Most recently, the fusion of imaging information with genomic information has developed as an area of cancer research. In these studies, the image signals are employed in the bioinformatics framework to identify correlations between specific imaging signals/textures and the gene expression profiles of the associated tissues collected through surgery or biopsy. This is referred to as “radiogenomics” or “radiomics” (Lambin et al, 2012). Figure 14–10 demonstrates such an analysis linking radiologist classification of MR images of brain tumors with various tissue-derived microarray signatures. More recently, morphologically relevant MRI signatures have been correlated with specific genes and microRNAs that are associated with mesenchymal transformation and invasion (Zinn et al, 2011). This type of research will help bridge the molecular–clinical gap of translational cancer medicine, with imaging being a powerful research tool with a subsequent role in clinical applications of image-based personalized cancer medicine.

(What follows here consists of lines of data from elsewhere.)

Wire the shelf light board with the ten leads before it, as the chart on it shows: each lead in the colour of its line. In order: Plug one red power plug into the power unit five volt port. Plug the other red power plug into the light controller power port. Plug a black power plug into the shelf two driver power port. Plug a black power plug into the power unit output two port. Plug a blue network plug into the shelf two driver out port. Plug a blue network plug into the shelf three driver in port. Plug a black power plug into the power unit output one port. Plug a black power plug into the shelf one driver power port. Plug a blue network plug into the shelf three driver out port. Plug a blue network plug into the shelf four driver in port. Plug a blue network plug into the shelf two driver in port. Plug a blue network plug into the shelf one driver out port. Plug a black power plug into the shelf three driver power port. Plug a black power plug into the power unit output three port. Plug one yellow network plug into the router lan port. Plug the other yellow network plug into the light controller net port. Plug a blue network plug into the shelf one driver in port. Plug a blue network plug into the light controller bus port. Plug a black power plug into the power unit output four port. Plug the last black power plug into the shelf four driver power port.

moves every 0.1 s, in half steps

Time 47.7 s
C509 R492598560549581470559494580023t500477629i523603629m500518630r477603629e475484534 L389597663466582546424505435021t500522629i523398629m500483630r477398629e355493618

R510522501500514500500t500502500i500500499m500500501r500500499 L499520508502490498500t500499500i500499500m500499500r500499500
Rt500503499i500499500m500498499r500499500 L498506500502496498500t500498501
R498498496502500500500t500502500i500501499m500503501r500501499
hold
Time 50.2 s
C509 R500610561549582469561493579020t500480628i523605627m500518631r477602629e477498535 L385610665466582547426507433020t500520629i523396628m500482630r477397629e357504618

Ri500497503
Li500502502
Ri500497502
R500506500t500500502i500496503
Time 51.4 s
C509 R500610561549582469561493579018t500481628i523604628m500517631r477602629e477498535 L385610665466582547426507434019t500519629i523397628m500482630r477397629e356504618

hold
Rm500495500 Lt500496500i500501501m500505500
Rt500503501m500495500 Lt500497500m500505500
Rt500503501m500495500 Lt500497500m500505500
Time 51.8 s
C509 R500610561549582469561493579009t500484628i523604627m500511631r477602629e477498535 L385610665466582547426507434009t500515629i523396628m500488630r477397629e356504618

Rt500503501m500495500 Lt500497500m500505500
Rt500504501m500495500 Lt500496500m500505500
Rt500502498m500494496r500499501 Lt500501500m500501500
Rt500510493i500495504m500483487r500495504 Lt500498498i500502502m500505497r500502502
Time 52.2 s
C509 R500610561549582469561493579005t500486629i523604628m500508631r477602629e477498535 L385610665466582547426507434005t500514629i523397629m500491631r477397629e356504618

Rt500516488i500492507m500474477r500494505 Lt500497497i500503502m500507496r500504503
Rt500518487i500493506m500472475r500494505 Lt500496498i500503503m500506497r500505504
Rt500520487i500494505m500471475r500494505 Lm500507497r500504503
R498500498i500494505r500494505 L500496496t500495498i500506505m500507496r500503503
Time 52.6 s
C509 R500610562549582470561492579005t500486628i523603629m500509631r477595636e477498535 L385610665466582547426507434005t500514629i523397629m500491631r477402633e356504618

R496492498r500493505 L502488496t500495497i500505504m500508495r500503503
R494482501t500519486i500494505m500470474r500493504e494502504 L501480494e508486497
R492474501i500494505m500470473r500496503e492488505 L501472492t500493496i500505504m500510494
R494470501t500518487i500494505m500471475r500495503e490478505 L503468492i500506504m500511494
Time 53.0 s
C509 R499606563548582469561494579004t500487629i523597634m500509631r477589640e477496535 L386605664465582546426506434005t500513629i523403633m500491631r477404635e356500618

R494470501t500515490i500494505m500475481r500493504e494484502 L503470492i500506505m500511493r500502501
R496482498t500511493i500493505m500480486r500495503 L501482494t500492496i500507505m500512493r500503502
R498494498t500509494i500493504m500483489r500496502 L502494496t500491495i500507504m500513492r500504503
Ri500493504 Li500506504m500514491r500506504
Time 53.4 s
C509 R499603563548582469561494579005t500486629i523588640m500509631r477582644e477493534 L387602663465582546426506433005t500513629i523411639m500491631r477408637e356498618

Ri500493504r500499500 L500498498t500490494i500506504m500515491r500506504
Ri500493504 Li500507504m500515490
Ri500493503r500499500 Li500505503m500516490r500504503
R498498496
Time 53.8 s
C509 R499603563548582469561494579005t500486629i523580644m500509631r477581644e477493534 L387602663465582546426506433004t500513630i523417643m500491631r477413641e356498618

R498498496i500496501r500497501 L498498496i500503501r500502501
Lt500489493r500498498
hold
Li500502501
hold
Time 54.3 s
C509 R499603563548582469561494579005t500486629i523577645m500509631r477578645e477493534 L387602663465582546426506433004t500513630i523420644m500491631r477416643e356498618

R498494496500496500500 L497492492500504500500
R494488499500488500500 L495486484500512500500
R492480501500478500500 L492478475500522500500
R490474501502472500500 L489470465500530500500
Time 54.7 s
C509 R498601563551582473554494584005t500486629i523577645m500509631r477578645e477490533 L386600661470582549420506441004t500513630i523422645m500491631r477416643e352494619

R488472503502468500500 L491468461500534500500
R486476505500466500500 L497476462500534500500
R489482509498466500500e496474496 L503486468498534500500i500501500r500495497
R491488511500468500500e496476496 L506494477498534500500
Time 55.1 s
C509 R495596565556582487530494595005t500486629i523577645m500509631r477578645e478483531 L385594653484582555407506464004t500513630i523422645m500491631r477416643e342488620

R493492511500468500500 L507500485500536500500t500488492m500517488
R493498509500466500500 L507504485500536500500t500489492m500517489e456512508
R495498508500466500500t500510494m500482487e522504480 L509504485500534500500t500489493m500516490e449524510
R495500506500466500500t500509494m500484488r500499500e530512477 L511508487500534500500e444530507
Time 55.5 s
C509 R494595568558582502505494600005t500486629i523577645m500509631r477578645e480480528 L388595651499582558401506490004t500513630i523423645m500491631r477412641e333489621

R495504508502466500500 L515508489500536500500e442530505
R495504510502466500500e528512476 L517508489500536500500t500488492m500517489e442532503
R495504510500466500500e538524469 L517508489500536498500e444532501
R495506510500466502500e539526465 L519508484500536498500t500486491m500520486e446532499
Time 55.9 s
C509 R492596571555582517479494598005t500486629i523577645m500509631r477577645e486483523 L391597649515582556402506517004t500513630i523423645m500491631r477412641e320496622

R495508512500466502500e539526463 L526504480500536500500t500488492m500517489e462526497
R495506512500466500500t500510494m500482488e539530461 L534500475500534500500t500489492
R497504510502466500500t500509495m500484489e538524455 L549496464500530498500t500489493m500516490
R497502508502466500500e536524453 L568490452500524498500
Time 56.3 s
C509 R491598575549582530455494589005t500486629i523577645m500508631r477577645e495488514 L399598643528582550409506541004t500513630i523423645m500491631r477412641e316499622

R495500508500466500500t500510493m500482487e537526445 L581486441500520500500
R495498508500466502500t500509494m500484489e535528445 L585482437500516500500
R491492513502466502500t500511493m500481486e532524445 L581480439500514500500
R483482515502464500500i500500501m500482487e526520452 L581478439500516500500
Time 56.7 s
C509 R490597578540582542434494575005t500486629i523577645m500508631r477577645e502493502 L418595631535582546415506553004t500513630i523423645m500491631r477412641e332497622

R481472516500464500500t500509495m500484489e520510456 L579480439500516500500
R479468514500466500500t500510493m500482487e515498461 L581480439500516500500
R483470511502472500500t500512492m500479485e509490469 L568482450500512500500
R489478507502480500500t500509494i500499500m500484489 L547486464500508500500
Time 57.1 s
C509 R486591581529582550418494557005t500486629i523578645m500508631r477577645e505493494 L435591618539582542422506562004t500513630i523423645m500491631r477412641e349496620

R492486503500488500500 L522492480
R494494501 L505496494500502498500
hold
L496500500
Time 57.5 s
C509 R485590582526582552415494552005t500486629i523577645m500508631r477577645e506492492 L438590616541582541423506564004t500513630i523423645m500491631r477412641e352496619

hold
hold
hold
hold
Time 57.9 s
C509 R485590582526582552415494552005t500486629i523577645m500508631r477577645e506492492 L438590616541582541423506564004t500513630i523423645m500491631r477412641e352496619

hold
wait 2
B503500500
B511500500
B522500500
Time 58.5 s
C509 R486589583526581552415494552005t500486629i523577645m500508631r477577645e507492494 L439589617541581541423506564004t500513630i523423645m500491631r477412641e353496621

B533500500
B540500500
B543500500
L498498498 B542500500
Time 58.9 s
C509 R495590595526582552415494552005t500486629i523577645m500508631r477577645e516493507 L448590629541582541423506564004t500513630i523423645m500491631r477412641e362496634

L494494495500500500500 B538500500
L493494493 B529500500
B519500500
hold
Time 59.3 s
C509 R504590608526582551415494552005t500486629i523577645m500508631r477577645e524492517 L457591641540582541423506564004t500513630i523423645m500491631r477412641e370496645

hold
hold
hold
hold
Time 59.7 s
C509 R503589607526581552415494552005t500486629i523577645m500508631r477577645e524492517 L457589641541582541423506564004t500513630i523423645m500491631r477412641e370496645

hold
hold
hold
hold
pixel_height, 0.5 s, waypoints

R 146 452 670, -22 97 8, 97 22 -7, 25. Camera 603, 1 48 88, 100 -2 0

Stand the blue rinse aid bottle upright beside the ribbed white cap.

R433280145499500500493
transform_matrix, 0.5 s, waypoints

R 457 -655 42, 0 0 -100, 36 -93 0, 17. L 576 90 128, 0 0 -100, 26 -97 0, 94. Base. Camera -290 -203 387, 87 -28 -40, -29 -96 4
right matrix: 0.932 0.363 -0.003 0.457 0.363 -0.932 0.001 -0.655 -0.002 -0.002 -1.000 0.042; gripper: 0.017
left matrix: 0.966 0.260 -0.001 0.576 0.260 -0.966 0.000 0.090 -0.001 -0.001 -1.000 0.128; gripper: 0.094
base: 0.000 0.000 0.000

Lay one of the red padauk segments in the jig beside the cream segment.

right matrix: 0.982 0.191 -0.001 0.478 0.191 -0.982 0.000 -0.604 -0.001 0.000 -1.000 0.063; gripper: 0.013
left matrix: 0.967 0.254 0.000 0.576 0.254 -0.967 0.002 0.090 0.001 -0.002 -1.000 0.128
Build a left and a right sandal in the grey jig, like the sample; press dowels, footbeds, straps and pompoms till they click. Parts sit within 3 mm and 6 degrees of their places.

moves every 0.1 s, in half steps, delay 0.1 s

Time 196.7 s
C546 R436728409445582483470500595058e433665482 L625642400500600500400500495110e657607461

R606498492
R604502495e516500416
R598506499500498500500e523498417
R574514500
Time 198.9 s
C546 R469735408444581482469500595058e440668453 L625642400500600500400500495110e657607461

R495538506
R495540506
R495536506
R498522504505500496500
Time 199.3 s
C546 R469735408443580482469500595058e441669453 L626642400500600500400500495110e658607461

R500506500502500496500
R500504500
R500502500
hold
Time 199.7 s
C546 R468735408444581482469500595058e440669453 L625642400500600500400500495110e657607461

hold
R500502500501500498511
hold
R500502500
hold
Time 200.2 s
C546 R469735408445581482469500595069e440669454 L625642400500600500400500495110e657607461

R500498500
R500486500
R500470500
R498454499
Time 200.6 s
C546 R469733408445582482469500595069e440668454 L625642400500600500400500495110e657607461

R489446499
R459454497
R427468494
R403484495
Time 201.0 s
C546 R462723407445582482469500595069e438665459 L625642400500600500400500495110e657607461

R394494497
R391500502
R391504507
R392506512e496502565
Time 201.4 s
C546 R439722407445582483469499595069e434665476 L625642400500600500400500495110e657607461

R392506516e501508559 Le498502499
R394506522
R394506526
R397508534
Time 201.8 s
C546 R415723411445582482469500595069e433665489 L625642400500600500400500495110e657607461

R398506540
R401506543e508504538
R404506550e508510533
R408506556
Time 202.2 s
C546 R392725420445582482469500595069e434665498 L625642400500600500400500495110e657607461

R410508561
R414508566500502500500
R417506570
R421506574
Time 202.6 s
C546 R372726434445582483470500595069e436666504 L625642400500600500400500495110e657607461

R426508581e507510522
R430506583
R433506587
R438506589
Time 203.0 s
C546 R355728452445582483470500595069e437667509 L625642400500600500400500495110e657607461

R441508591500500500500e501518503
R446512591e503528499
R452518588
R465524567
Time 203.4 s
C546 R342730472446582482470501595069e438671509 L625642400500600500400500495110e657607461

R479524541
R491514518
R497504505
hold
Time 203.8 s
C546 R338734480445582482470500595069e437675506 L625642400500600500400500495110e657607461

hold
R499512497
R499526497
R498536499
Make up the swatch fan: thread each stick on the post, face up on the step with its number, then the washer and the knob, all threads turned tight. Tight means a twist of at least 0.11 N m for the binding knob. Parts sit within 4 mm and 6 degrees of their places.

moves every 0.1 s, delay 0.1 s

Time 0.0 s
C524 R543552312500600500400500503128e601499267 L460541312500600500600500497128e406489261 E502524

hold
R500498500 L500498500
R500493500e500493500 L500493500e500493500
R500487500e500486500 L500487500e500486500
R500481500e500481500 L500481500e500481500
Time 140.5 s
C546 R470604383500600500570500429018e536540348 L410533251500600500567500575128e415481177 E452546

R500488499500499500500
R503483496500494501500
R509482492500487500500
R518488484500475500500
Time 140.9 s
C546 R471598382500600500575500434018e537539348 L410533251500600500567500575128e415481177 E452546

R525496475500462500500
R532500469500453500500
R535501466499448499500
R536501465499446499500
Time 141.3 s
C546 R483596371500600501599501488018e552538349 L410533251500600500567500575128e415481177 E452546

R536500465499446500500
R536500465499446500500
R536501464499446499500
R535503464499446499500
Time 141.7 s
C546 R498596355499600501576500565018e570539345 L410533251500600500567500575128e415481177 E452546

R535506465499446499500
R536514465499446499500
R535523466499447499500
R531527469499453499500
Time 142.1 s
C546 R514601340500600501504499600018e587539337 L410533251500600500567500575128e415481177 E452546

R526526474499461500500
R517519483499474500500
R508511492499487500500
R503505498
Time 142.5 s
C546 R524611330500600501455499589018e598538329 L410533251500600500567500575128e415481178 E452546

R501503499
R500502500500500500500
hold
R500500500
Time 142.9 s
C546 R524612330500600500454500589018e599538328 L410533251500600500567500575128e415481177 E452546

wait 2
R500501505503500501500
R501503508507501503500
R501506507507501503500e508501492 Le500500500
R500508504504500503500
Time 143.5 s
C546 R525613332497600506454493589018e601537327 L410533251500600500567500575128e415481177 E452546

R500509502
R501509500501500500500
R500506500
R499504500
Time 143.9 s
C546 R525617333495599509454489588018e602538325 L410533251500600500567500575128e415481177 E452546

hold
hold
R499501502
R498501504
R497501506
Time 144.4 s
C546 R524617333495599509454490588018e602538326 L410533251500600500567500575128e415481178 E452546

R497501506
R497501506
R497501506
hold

FIGURE 14–10 Radiomics or radiogenomics involves the integration of imaging signals or “image-based biomarkers” into the bioinformatics framework being developed for genetic profiling and correlations with outcome. Imaging also brings distinct spatial information, such as size and invasiveness, and can be remeasured during the course of therapy. Diehn et al (2008) examined the gene-expression surrogates for traits in MR images as shown. MR image signal phenotypes (10 types defined by expert radiologists) were defined and hierarchical clustering of the gene expression profiles of 32 samples, including glioblastoma multiforme and norma l brain specimens, was performed and tested for statistical significance. The results specific to contrast accumulation in the brain and hypoxia have been selected for presentation shown here.